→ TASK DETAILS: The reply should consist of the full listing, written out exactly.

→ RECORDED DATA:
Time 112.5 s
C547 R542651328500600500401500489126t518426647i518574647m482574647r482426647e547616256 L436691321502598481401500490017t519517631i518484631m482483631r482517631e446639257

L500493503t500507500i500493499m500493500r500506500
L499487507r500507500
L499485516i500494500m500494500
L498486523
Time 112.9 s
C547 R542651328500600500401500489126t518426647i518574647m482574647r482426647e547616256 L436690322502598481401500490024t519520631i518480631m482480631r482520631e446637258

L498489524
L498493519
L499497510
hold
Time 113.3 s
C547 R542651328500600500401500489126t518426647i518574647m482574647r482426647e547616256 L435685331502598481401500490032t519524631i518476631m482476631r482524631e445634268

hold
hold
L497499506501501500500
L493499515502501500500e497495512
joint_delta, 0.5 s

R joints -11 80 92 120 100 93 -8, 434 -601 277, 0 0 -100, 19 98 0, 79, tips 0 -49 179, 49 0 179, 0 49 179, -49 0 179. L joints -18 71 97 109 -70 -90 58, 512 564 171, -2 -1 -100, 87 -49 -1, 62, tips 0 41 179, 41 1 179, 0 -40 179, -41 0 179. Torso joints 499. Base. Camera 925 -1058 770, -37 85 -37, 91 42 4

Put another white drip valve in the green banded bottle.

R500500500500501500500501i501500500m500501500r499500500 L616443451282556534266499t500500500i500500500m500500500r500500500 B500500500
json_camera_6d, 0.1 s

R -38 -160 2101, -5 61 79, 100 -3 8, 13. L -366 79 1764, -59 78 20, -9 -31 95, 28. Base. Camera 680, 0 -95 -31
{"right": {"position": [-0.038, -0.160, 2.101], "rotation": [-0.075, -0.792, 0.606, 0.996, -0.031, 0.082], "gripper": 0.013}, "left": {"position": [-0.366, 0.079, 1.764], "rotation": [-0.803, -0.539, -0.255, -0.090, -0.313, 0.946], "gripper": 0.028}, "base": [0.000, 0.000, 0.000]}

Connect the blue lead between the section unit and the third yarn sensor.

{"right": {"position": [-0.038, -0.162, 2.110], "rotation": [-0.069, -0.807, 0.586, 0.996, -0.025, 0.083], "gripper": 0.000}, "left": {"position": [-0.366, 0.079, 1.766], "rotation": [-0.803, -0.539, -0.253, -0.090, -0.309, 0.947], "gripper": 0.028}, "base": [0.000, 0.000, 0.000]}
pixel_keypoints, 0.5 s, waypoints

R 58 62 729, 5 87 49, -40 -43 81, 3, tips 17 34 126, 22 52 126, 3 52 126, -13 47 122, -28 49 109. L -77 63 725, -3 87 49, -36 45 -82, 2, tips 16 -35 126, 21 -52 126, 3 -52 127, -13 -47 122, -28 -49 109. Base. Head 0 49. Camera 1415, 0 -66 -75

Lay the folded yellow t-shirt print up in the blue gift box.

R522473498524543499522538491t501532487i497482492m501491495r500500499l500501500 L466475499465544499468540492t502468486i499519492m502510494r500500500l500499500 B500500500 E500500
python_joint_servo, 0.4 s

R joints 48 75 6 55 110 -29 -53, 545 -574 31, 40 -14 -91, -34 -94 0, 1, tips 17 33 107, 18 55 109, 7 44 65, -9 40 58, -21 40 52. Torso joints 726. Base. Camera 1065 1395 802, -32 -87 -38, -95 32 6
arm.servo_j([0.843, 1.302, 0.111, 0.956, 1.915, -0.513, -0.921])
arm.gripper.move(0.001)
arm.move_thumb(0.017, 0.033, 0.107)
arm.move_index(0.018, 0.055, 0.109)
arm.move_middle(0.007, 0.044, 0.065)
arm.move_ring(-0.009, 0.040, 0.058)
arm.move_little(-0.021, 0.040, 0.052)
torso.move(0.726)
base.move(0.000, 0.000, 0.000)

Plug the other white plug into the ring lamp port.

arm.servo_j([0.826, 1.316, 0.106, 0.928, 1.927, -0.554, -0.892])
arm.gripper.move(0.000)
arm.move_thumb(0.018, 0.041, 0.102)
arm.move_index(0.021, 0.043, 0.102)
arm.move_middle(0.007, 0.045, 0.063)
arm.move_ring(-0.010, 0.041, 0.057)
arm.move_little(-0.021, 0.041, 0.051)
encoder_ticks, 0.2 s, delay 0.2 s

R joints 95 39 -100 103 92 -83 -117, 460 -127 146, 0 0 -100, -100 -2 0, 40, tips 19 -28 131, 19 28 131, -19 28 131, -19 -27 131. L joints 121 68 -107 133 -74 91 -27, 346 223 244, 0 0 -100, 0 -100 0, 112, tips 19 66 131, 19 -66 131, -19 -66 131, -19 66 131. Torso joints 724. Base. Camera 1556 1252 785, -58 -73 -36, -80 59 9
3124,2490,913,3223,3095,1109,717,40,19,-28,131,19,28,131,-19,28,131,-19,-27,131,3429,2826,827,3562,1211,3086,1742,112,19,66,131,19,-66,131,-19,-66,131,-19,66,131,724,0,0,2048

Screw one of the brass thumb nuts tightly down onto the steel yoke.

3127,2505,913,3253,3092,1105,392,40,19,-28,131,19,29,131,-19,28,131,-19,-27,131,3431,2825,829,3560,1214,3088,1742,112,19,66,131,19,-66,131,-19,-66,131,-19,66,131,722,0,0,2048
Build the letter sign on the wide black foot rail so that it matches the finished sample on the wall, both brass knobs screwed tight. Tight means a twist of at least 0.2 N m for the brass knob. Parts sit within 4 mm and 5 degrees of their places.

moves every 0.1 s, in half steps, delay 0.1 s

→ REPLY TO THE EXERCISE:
Time 112.5 s
C547 R542651328500600500401500489126t518426647i518574647m482574647r482426647e547616256 L436691321502598481401500490017t519517631i518484631m482483631r482517631e446639257

L500493503t500507500i500493499m500493500r500506500
L499487507r500507500
L499485516i500494500m500494500
L498486523
Time 112.9 s
C547 R542651328500600500401500489126t518426647i518574647m482574647r482426647e547616256 L436690322502598481401500490024t519520631i518480631m482480631r482520631e446637258

L498489524
L498493519
L499497510
hold
Time 113.3 s
C547 R542651328500600500401500489126t518426647i518574647m482574647r482426647e547616256 L435685331502598481401500490032t519524631i518476631m482476631r482524631e445634268

hold
hold
L497499506501501500500
L493499515502501500500e497495512
joint_delta, 0.5 s

R joints -11 80 92 120 100 93 -8, 434 -601 277, 0 0 -100, 19 98 0, 79, tips 0 -49 179, 49 0 179, 0 49 179, -49 0 179. L joints -18 71 97 109 -70 -90 58, 512 564 171, -2 -1 -100, 87 -49 -1, 62, tips 0 41 179, 41 1 179, 0 -40 179, -41 0 179. Torso joints 499. Base. Camera 925 -1058 770, -37 85 -37, 91 42 4

Put another white drip valve in the green banded bottle.

R500500500500501500500501i501500500m500501500r499500500 L616443451282556534266499t500500500i500500500m500500500r500500500 B500500500
json_camera_6d, 0.1 s

R -38 -160 2101, -5 61 79, 100 -3 8, 13. L -366 79 1764, -59 78 20, -9 -31 95, 28. Base. Camera 680, 0 -95 -31
{"right": {"position": [-0.038, -0.160, 2.101], "rotation": [-0.075, -0.792, 0.606, 0.996, -0.031, 0.082], "gripper": 0.013}, "left": {"position": [-0.366, 0.079, 1.764], "rotation": [-0.803, -0.539, -0.255, -0.090, -0.313, 0.946], "gripper": 0.028}, "base": [0.000, 0.000, 0.000]}

Connect the blue lead between the section unit and the third yarn sensor.

{"right": {"position": [-0.038, -0.162, 2.110], "rotation": [-0.069, -0.807, 0.586, 0.996, -0.025, 0.083], "gripper": 0.000}, "left": {"position": [-0.366, 0.079, 1.766], "rotation": [-0.803, -0.539, -0.253, -0.090, -0.309, 0.947], "gripper": 0.028}, "base": [0.000, 0.000, 0.000]}
pixel_keypoints, 0.5 s, waypoints

R 58 62 729, 5 87 49, -40 -43 81, 3, tips 17 34 126, 22 52 126, 3 52 126, -13 47 122, -28 49 109. L -77 63 725, -3 87 49, -36 45 -82, 2, tips 16 -35 126, 21 -52 126, 3 -52 127, -13 -47 122, -28 -49 109. Base. Head 0 49. Camera 1415, 0 -66 -75

Lay the folded yellow t-shirt print up in the blue gift box.

R522473498524543499522538491t501532487i497482492m501491495r500500499l500501500 L466475499465544499468540492t502468486i499519492m502510494r500500500l500499500 B500500500 E500500
python_joint_servo, 0.4 s

R joints 48 75 6 55 110 -29 -53, 545 -574 31, 40 -14 -91, -34 -94 0, 1, tips 17 33 107, 18 55 109, 7 44 65, -9 40 58, -21 40 52. Torso joints 726. Base. Camera 1065 1395 802, -32 -87 -38, -95 32 6
arm.servo_j([0.843, 1.302, 0.111, 0.956, 1.915, -0.513, -0.921])
arm.gripper.move(0.001)
arm.move_thumb(0.017, 0.033, 0.107)
arm.move_index(0.018, 0.055, 0.109)
arm.move_middle(0.007, 0.044, 0.065)
arm.move_ring(-0.009, 0.040, 0.058)
arm.move_little(-0.021, 0.040, 0.052)
torso.move(0.726)
base.move(0.000, 0.000, 0.000)

Plug the other white plug into the ring lamp port.

arm.servo_j([0.826, 1.316, 0.106, 0.928, 1.927, -0.554, -0.892])
arm.gripper.move(0.000)
arm.move_thumb(0.018, 0.041, 0.102)
arm.move_index(0.021, 0.043, 0.102)
arm.move_middle(0.007, 0.045, 0.063)
arm.move_ring(-0.010, 0.041, 0.057)
arm.move_little(-0.021, 0.041, 0.051)
encoder_ticks, 0.2 s, delay 0.2 s

R joints 95 39 -100 103 92 -83 -117, 460 -127 146, 0 0 -100, -100 -2 0, 40, tips 19 -28 131, 19 28 131, -19 28 131, -19 -27 131. L joints 121 68 -107 133 -74 91 -27, 346 223 244, 0 0 -100, 0 -100 0, 112, tips 19 66 131, 19 -66 131, -19 -66 131, -19 66 131. Torso joints 724. Base. Camera 1556 1252 785, -58 -73 -36, -80 59 9
3124,2490,913,3223,3095,1109,717,40,19,-28,131,19,28,131,-19,28,131,-19,-27,131,3429,2826,827,3562,1211,3086,1742,112,19,66,131,19,-66,131,-19,-66,131,-19,66,131,724,0,0,2048

Screw one of the brass thumb nuts tightly down onto the steel yoke.

3127,2505,913,3253,3092,1105,392,40,19,-28,131,19,29,131,-19,28,131,-19,-27,131,3431,2825,829,3560,1214,3088,1742,112,19,66,131,19,-66,131,-19,-66,131,-19,66,131,722,0,0,2048
Build the letter sign on the wide black foot rail so that it matches the finished sample on the wall, both brass knobs screwed tight. Tight means a twist of at least 0.2 N m for the brass knob. Parts sit within 4 mm and 5 degrees of their places.

moves every 0.1 s, in half steps, delay 0.1 s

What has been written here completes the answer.